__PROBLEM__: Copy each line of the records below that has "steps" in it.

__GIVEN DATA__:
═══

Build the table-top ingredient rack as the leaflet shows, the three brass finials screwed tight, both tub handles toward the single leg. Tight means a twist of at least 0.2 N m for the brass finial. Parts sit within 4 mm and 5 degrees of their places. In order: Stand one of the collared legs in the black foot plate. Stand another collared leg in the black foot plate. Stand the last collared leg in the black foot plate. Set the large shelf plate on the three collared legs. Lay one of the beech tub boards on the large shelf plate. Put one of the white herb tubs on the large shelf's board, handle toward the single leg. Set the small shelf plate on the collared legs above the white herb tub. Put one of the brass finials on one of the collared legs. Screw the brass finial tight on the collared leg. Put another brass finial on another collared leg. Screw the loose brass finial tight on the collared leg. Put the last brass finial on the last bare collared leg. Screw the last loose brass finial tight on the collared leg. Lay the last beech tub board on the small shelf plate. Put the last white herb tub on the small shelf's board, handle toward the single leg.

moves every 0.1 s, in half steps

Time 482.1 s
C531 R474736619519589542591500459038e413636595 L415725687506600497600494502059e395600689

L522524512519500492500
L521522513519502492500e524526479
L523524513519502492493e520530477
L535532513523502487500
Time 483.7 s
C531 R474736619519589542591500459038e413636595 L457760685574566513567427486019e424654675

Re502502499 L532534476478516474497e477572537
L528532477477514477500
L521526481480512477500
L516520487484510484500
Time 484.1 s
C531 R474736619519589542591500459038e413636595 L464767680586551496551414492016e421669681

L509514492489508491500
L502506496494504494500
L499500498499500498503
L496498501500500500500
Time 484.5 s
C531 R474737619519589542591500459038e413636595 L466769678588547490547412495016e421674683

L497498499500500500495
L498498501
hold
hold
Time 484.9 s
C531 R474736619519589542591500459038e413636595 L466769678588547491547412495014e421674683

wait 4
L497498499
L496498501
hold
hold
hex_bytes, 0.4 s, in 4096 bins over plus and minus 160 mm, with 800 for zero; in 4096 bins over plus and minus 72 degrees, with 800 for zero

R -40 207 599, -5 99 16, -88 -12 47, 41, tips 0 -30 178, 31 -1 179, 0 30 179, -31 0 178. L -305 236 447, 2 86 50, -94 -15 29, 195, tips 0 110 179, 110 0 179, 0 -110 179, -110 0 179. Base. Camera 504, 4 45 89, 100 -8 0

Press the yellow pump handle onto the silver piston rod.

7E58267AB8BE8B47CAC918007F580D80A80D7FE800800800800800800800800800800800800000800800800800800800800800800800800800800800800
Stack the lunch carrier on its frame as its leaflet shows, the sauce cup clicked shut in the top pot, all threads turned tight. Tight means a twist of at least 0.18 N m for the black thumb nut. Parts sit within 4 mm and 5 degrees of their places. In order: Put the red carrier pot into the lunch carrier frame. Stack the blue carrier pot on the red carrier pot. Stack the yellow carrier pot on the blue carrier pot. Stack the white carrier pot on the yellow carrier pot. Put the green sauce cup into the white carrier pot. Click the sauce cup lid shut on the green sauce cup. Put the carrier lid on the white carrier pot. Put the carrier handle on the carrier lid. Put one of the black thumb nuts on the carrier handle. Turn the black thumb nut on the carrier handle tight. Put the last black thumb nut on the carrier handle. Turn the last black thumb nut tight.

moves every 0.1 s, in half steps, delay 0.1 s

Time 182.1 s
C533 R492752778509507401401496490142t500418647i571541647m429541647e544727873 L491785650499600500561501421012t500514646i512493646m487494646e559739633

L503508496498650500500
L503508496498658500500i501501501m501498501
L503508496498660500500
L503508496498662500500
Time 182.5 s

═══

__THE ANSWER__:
moves every 0.1 s, in half steps
moves every 0.1 s, in half steps, delay 0.1 s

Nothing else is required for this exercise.